Solving ODEs w/ Frobenius Method: Q on b, c as Funcs of x

[Master J]

I have been looking at the Frobenius method for solving ODEs of the form. I have a few questions on it.


(x^2)y'' + xby' + cy = 0

If b and c are functions of x, does one use the Frobenius method, where as if they are constants, it is an Euler Cauchy equation and you use y = x^r ??

Thats the first Q. anyway.

Thanks folks!

 

[matematikawan]

y=x^r only works for the Euler-Cauchy equation, i.e. b and c are constants.

If b and c are functions of x, you cannot use the try function y=x^r.

 

[Master J]

Thanks for cledaring that up.

I'm having trouble applying the method. My textbook, (which I won't name but it's approach and exlanation in this section is absolutely terrible) isn't helping me much.

I have been trying to solve, for example,

xy'' + 5y' + xy = 0

So I get

SUM(n + r)(N + r -1)(a_n)x^(n + r -2) + SUM(5)(n + r)(a_n)x^(n + R -2) + SUM(a_n)x^(n + r +1) = 0

where SUM is the sum to infinity from n = 0.

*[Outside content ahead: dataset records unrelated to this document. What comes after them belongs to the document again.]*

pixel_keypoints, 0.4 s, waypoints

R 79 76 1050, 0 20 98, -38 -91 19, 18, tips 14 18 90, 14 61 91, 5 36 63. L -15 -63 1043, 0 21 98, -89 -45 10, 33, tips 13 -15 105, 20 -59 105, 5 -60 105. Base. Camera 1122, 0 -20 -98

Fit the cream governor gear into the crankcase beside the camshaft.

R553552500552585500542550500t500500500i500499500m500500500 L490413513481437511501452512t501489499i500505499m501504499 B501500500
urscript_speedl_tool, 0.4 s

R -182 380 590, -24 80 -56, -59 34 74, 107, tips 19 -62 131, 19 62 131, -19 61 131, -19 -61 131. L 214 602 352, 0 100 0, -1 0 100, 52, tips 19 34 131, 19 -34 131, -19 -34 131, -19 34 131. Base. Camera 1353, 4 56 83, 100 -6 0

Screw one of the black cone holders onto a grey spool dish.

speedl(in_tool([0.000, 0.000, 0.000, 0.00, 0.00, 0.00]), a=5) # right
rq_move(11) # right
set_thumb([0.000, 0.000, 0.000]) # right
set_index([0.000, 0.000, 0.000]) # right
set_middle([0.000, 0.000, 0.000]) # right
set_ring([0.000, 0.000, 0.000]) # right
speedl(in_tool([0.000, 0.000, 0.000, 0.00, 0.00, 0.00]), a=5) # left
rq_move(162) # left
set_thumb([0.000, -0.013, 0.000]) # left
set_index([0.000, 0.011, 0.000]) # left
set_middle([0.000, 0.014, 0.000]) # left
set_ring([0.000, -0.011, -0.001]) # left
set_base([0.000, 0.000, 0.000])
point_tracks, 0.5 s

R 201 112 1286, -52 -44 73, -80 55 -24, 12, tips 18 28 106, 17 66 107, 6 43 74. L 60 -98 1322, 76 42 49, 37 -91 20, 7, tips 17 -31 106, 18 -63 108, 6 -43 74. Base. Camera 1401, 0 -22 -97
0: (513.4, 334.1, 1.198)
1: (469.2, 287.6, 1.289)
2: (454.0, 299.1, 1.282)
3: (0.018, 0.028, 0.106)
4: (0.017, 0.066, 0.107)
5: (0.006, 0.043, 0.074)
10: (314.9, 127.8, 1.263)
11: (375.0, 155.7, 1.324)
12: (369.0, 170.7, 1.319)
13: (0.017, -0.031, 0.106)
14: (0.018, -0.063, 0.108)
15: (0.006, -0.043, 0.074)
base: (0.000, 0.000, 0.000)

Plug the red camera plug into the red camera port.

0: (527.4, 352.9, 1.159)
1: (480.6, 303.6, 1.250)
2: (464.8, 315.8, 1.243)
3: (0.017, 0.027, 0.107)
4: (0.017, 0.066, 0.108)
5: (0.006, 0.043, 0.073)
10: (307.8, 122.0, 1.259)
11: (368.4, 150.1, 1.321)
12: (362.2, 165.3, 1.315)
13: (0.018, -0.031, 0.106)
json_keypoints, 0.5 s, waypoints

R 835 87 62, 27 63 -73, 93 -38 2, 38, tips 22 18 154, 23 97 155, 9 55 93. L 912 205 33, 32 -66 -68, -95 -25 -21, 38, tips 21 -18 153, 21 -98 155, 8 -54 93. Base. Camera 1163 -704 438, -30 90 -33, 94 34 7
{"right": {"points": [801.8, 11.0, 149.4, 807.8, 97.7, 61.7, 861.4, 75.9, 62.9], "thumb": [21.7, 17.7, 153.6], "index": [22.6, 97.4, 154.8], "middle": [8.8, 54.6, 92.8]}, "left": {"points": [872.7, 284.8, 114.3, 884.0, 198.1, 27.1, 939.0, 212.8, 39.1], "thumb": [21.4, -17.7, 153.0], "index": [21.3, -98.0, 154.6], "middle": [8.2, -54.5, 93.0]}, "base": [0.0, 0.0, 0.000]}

and the general solution is of form y=(x^r)SUM(a_n)(x^n)


I don't know what to do know. The book's next steps are done without explanation really.
Can someone help me??

 

[matematikawan]

x=0 is a regular singular point. There is at least one solution of the form y=(x^r)SUM(a_n)(x^n)
where r satisfy the indicial equation r²+4r=0.
r₁=0 , r₂=-4 and r₁-r₂ is an integer in this case.

The Frobenius method only guarantee for r=0 (the larger root) but not for r=-4 (but there is no harm for trying)

If you know anything about Bessel equation, I would suggest you solve the equation using the substitution z=x²y.